楚凡從擂臺上跳下來,有人遞過來毛巾,他擦了擦手上的汗。
“錢什么時候給?”
“現(xiàn)在就可以。”林子辰打了個響指,很快有人提著一個銀色的手提箱過來。
箱子打開,里面整整齊齊碼著一摞摞現(xiàn)金,在昏暗的燈光下泛著誘人的光澤。
楚凡沒有去數(shù),直接提起箱子準(zhǔn)備離開。
就在這時,一個聲音從臺上傳來:“慢著!”
楚凡停下腳步,轉(zhuǎn)頭看去。
一個身材精悍的男人跳上擂臺,他的眼神銳利得像刀子,渾身散發(fā)著真正的殺氣。
“剛才那場不算,猛虎大意了。”那個男人活動著脖子,發(fā)出咔咔的聲響,“現(xiàn)在換我來,你敢不敢接?”
臺下響起一陣騷動,有人認(rèn)出了這個男人。
“是刀疤!東北道上的狠角色!”
“聽說他手上有十幾條人命,是真正的殺人犯!”
“這下有好戲看了。”
林子辰走到楚凡身邊,壓低聲音說:“楚老板,要不今天就到這里吧,刀疤這個人不好惹。”
“是嗎?”楚凡把手提箱遞給小馬,“幫我拿著。”
說完,他轉(zhuǎn)身重新跳上擂臺。
“規(guī)矩還是一樣?”楚凡看著刀疤。
“一樣。”刀疤的嘴角裂開一個殘忍的笑容,“不過我要加一條,打到死為止。”
“可以。”
裁判看了看林子辰,林子辰猶豫了一下,點了點頭。
“開始!”
刀疤這次沒有像猛虎那樣莽撞地沖上來,他在擂臺上慢慢移動,尋找著出手的機會。
但楚凡比他更有耐心。
兩人對峙了三十秒,刀疤終于忍不住出手了。他的速度很快,拳法也很狠辣,每一招都是沖著要害去的。
楚凡不斷閃避后退,看起來被壓制得很慘。
臺下的觀眾又開始起哄,有人說楚凡剛才只是運氣好,現(xiàn)在要完蛋了。
林子辰站在臺下,臉上重新掛上了笑容。
然而下一秒,局勢突變。
楚凡在閃避刀疤一記鞭腿的時候,突然不退反進(jìn),整個人貼進(jìn)了刀疤的懷里。
近身短打,這是最兇險的打法。
楚凡的肘部像鐵錘一樣砸在刀疤的胸口,緊接著膝蓋頂在他的小腹,最后一記鞭拳打在他的太陽穴上。
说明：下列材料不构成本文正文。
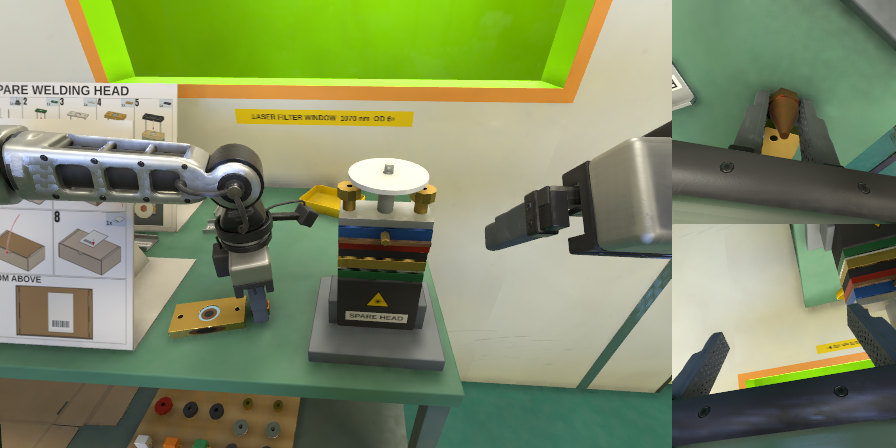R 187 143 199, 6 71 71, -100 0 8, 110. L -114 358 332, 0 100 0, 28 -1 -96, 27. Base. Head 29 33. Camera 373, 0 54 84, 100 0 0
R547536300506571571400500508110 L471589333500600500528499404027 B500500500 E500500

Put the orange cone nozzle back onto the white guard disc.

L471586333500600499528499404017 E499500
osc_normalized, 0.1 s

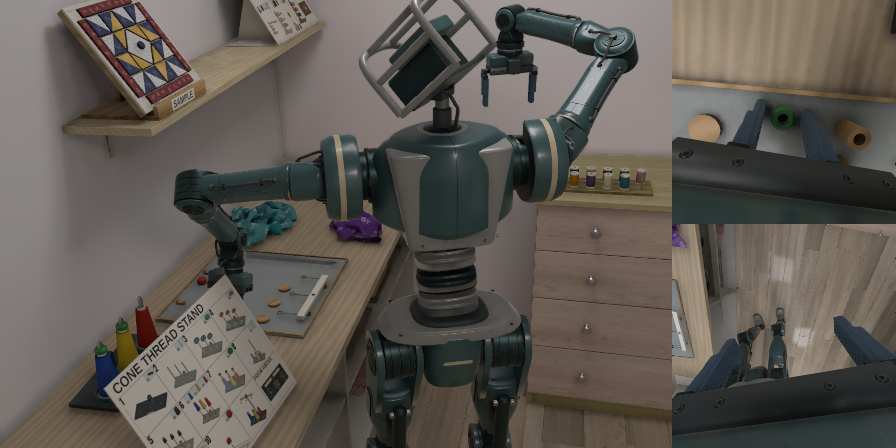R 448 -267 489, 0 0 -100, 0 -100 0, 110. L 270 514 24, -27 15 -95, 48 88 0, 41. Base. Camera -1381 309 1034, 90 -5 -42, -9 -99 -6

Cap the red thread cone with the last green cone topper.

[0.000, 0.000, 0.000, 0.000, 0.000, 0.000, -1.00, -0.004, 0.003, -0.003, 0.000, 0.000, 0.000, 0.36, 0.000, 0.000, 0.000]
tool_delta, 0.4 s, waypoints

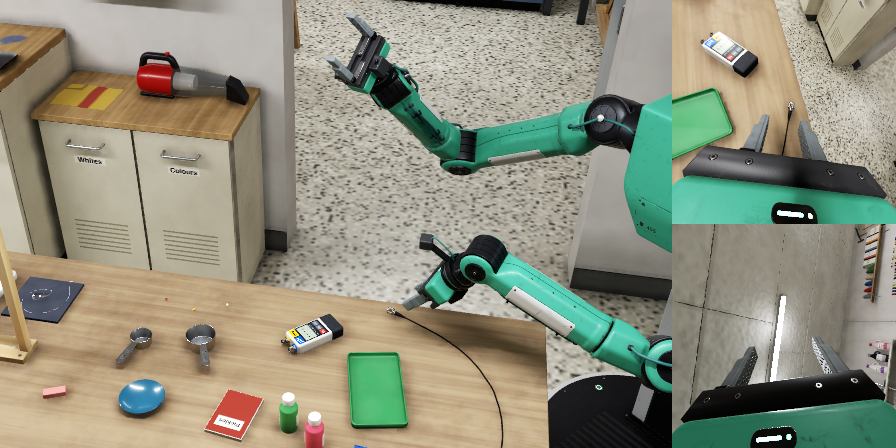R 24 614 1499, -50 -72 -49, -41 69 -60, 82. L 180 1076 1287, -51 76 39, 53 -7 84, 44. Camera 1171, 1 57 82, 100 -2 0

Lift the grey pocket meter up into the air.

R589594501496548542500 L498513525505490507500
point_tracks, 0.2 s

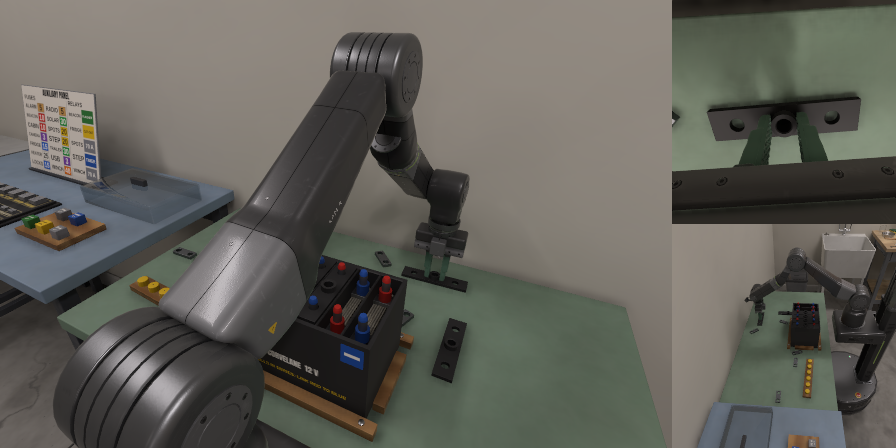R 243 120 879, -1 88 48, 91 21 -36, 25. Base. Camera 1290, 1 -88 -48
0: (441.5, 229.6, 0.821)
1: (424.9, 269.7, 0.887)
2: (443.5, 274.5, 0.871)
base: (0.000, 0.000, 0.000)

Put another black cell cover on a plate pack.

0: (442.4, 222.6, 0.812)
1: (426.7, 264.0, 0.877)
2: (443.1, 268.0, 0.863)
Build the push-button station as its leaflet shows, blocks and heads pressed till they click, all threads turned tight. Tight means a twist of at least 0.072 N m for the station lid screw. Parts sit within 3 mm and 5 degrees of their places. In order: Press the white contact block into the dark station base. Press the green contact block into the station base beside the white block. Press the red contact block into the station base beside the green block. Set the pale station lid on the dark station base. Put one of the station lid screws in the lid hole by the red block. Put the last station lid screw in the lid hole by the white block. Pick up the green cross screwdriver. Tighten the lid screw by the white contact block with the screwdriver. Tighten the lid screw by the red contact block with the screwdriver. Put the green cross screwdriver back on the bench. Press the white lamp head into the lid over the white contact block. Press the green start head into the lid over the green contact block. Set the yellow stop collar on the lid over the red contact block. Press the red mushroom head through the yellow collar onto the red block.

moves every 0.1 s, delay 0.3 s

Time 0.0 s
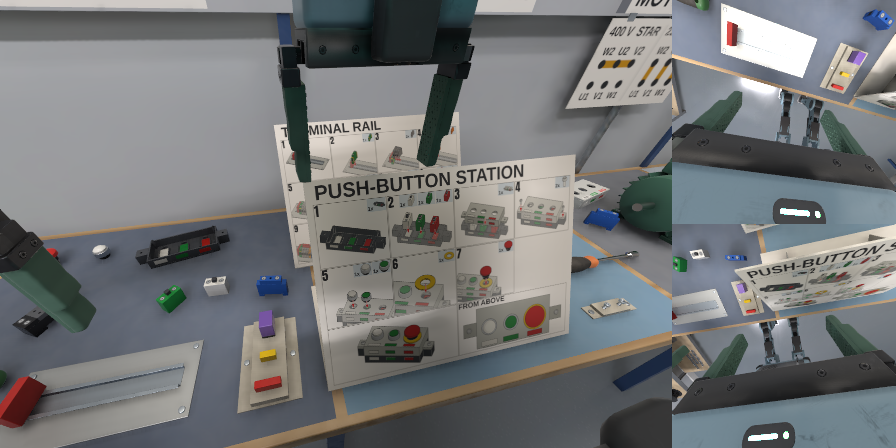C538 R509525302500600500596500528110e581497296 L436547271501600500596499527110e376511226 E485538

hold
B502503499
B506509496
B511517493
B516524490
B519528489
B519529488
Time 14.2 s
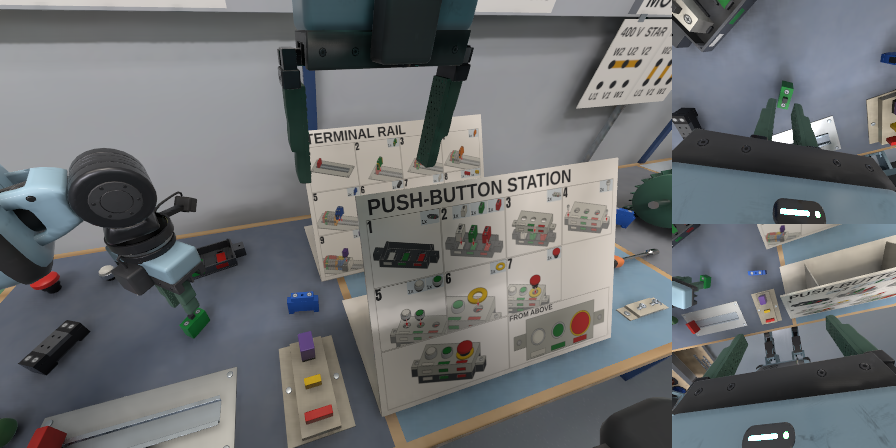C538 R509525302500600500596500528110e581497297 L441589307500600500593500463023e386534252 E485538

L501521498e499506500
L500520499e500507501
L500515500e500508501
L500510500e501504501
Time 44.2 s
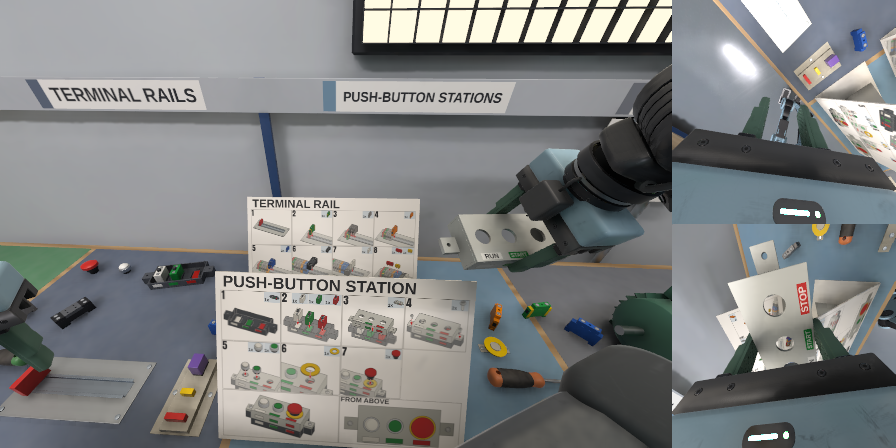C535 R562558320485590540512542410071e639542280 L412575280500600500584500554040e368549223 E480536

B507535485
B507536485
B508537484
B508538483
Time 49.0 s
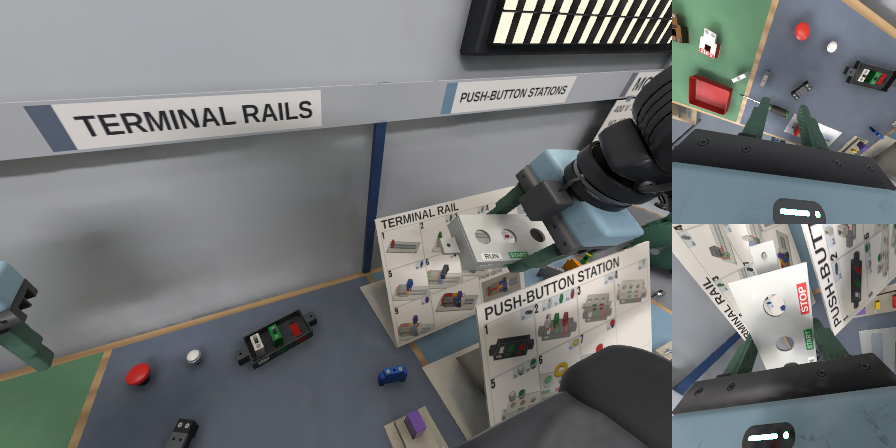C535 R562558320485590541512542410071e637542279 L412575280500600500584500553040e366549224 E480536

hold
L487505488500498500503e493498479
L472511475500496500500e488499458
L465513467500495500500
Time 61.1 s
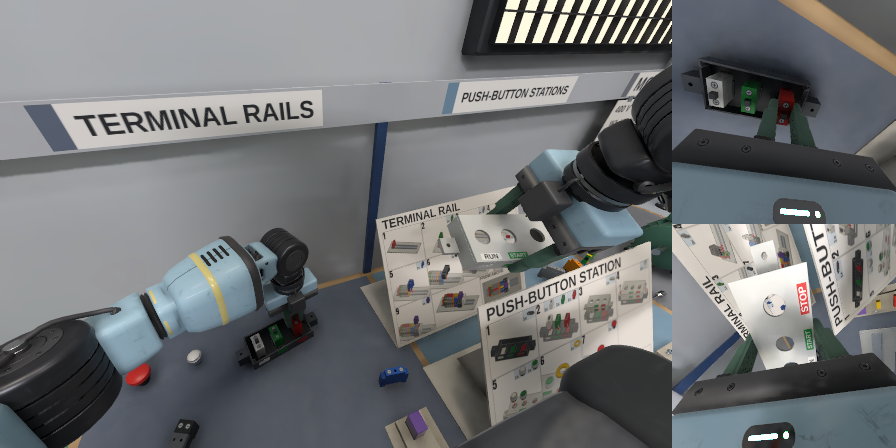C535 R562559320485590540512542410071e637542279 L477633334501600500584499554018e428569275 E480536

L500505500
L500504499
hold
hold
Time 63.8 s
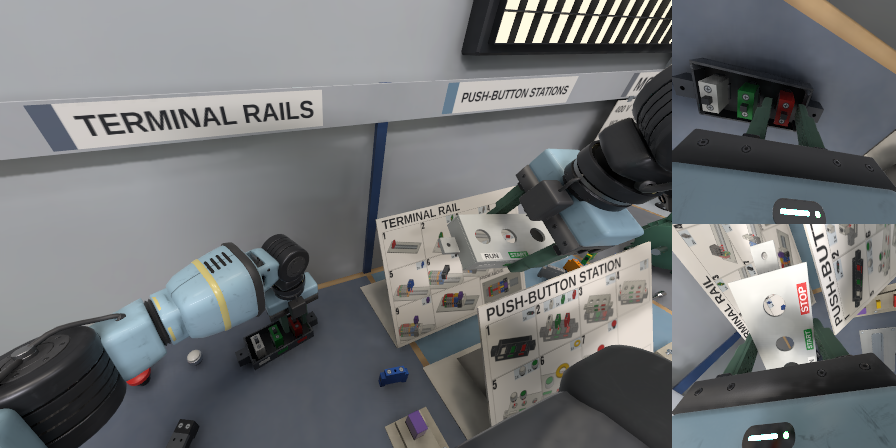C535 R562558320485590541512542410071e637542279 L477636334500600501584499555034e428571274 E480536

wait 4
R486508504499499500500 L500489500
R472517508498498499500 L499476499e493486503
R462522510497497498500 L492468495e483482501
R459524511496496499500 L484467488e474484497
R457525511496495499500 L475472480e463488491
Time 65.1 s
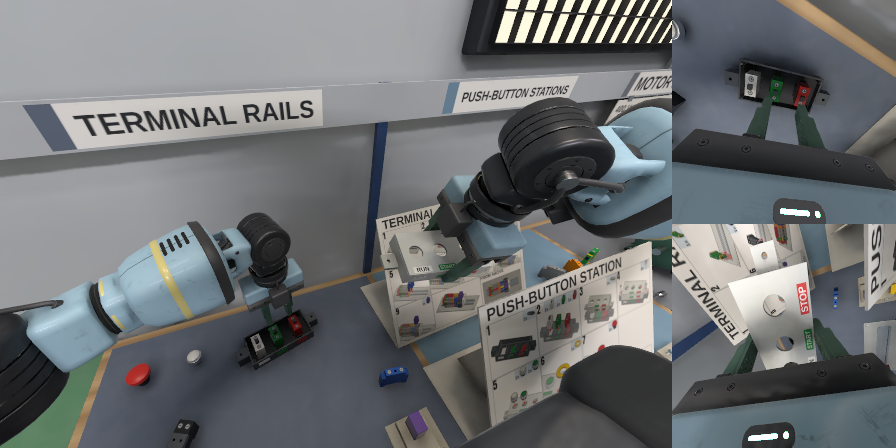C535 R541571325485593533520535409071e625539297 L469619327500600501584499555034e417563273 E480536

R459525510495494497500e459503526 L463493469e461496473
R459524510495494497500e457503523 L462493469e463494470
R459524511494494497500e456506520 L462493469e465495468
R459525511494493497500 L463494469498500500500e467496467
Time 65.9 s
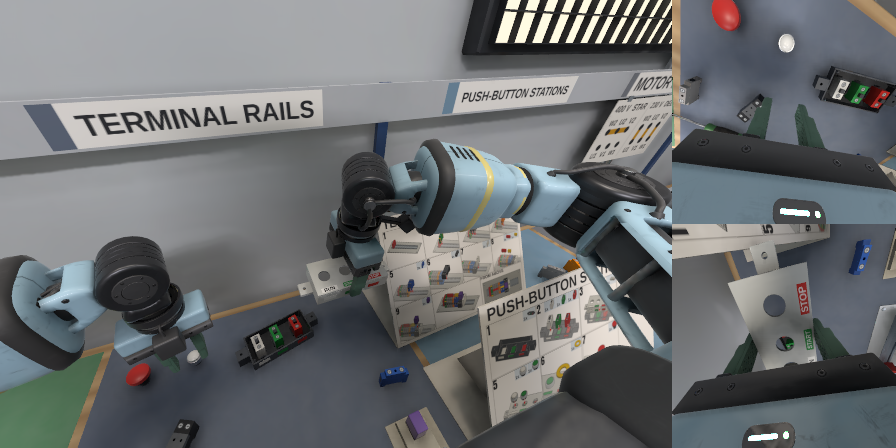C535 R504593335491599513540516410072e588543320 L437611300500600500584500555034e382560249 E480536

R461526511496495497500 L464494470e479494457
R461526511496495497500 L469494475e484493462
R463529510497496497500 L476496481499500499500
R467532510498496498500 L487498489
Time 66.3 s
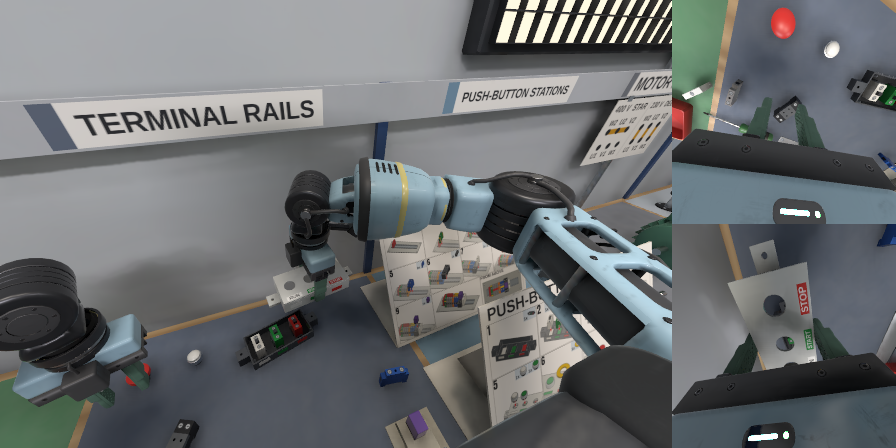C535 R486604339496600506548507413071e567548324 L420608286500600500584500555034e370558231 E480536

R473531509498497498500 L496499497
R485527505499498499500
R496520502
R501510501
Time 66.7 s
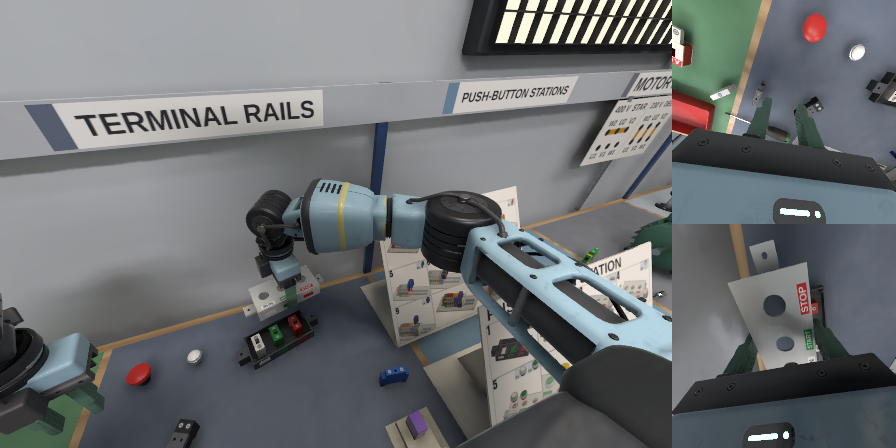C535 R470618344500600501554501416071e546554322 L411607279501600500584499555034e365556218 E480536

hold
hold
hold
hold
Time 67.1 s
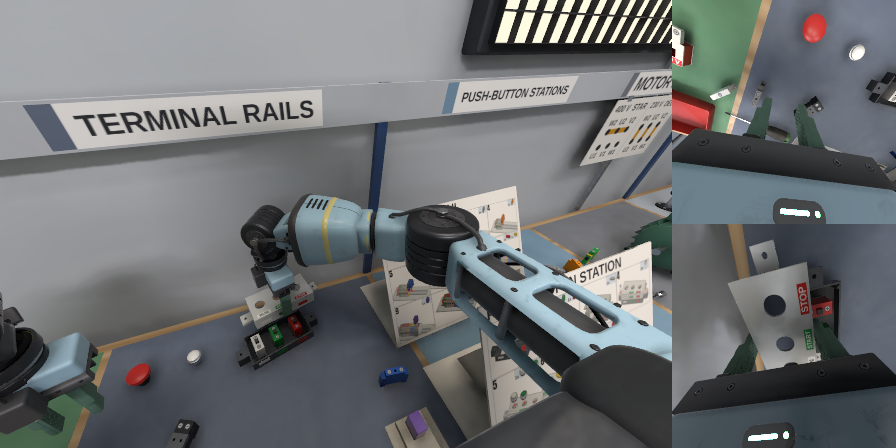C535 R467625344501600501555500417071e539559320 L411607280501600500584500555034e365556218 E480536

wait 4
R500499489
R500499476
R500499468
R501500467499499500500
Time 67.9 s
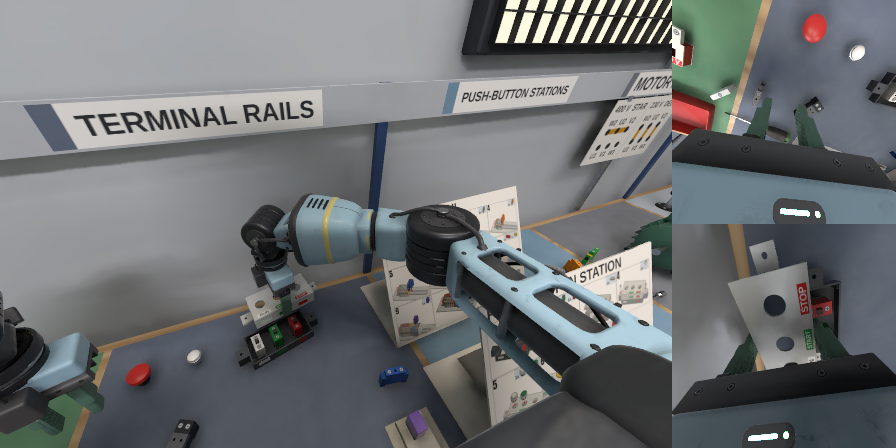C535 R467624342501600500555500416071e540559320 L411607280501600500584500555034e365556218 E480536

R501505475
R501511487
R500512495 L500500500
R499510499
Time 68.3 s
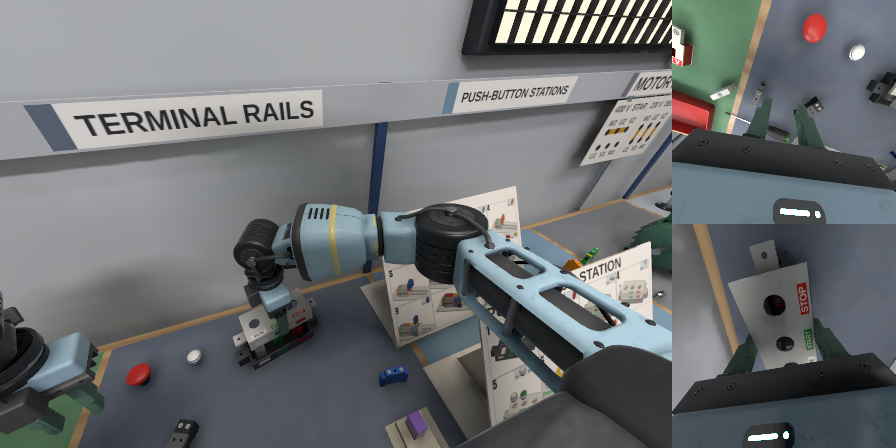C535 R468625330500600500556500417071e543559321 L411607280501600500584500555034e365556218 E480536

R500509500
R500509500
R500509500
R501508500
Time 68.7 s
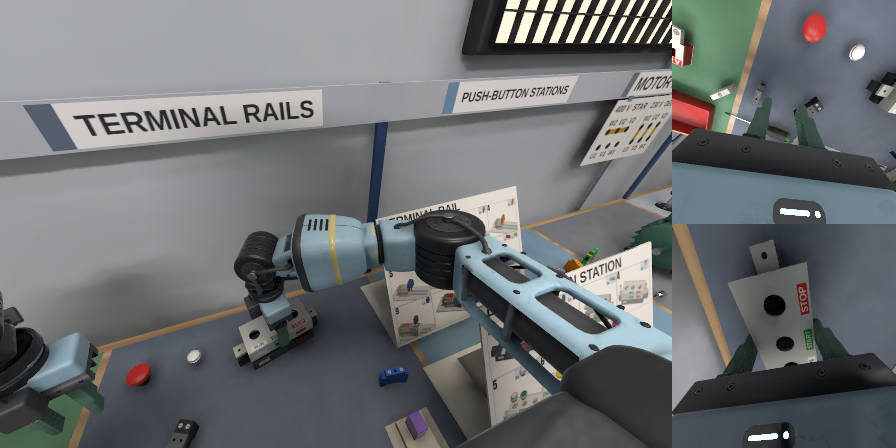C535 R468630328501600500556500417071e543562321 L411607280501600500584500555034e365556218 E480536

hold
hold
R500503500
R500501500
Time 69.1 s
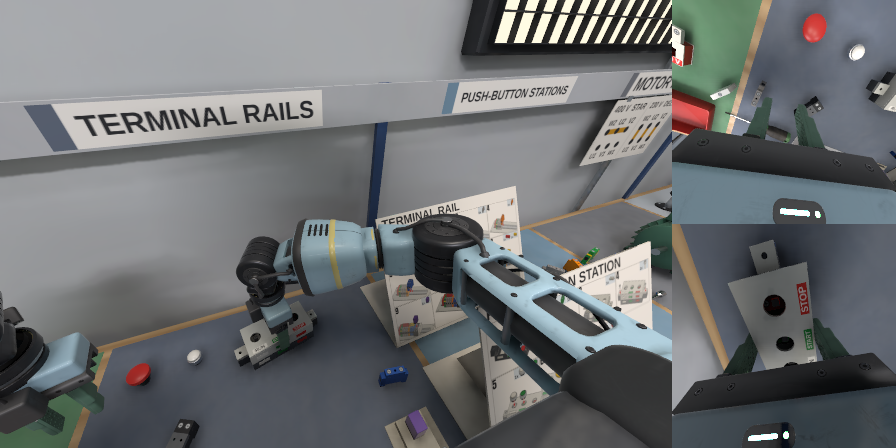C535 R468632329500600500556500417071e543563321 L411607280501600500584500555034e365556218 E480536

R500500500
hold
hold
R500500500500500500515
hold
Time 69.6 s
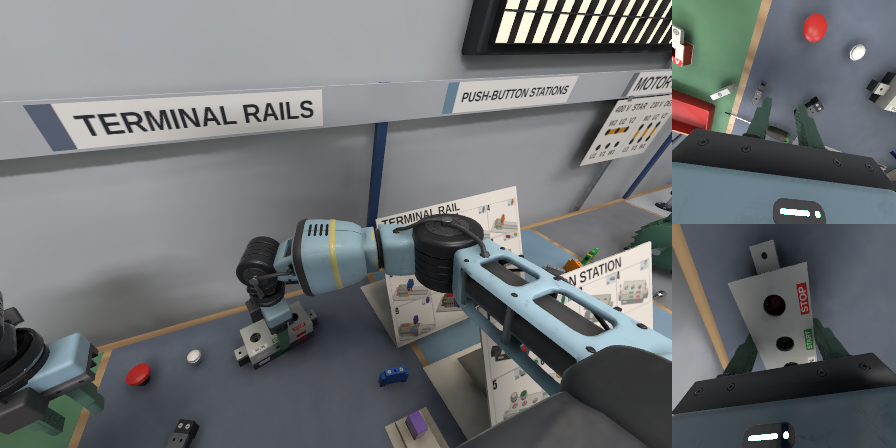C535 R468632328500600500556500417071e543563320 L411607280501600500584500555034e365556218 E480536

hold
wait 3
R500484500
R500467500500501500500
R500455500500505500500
刀疤的身體僵硬了,眼睛里的神采迅速消散,整個人直挺挺地倒了下去。
這次用的時間更短,只有五秒。
臺下的觀眾徹底瘋了,有人尖叫,有人咒罵,更多的人則是不敢相信地揉著眼睛。
林子辰的臉色徹底變了,他轉(zhuǎn)身就要往外走。
“站住。”楚凡的聲音不大,但在嘈雜的地下拳場里格外清晰。
林子辰停下腳步,轉(zhuǎn)過身來,臉上擠出一個比哭還難看的笑容:“楚老板,還有什么吩咐?”
“這個局是你設(shè)的?”楚凡從擂臺上跳下來,一步步走向林子辰。
“什么局?楚老板您說笑了。”林子辰后退了兩步,“我只是想給您介紹個賺錢的機會。”